In 2013, a grand jury in United States District Court for the Southern District of California indicted Sinaloa boss "El Mayo" Mario Zambada García, two of Zambada's sons, Ismael Zambada Sicairos (known as "Mayito Flaco") and Ismael Zambada-Imperial (known as "Mayito Gordo"), as well as Iván Archivaldo Guzmán Salazar. El Mayo was charged with violating the Continuing Criminal Enterprise Statute (also known as the "Kingpin Statute"); all of the defendants are charged with counts of conspiracy to distribute and import narcotics. The court unsealed the indictment and issued a warrant for Iván Archivaldo Guzmán Salazar's arrest on 25 July 2014.

Ismael Zambada-Imperial was arrested in Mexico in November 2014, then extradited in 2019. He pled guilty in 2021.

In April 2023, a grand jury in the United States District Court for the Northern District of Illinois indicted Iván Archivaldo Guzmán Salazar, along with his brother, Jesús Alfredo Guzmán Salazar, and half-brothers, Joaquín Guzmán López and Ovidio Guzmán López. All four were charged with various narcotics and arms-related offenses against the United States, including leading a large faction of the Sinaloa Cartel. This indictment alleged he controlled the smuggling of cocaine, heroin, methamphetamine, and fentanyl into the United States and that he was involved in various acts of violence, including a murder that took place in the United States.

== Kidnapping ==
On 15 August 2016, members of the Jalisco New Generation Cartel (CJNG) kidnapped Iván Archivaldo Guzmán Salazar, his brother, Jesús Alfredo Guzmán Salazar, and four other individuals. The kidnapping occurred in broad daylight in the exclusive restaurant La Leche in the bustling tourist area of Puerto Vallarta.

The following week, both the family of El Chapo Guzmán and the DEA confirmed that Alfredo, Iván, and the others had been released.

== After the imprisonment of El Chapo ==
Following the 2019 conviction of El Chapo Guzmán in the United States v. Guzmán case, the United States Department of State claims that Iván Archivaldo, Jesús Alfredo Guzmán Salazar, and half-brother Ovidio Guzmán López "have increased their power within the Sinaloa Cartel. They have expanded their enterprise with sophisticated fentanyl laboratories in Culiacán [...] and expanded drug smuggling utilizing maritime and air transportation in addition to smuggling tunnels and border crossings."

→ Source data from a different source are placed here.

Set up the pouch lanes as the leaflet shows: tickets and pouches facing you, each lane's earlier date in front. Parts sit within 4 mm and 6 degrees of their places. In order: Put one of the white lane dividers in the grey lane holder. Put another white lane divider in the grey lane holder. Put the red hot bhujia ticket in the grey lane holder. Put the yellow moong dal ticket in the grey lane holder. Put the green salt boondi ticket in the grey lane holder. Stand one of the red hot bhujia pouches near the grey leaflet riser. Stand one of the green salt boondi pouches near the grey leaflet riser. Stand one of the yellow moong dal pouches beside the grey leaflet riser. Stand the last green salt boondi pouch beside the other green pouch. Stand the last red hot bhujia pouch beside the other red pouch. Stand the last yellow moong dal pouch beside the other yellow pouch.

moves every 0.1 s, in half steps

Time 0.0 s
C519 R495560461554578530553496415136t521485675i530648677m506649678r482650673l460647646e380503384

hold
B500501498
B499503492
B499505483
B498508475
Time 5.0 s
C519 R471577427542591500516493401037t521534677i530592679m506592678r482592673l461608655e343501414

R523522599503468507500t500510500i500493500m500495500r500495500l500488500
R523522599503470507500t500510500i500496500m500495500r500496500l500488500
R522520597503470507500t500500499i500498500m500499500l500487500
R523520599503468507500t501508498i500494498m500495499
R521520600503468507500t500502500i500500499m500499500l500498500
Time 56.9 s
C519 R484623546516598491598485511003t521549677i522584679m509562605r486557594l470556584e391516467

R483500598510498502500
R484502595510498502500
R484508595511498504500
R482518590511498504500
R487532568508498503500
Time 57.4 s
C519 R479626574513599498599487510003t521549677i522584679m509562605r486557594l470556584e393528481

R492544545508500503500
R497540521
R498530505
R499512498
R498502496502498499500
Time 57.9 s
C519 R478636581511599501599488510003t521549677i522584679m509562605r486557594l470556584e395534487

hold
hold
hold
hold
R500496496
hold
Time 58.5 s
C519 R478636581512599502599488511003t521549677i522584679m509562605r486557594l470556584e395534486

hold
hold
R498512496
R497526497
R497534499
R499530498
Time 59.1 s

The U.S. State Department's Rewards for Justice Program offers a $10 million reward for information leading to the arrest and/or conviction of Iván Archivaldo Guzmán Salazar.

Iván Archivaldo was reportedly captured and arrested by Mexican Military personnel on the outskirts of Culiacán, Sinaloa, on the evening of 29 August 2024. These reports were later disproven by Mexican news outlets.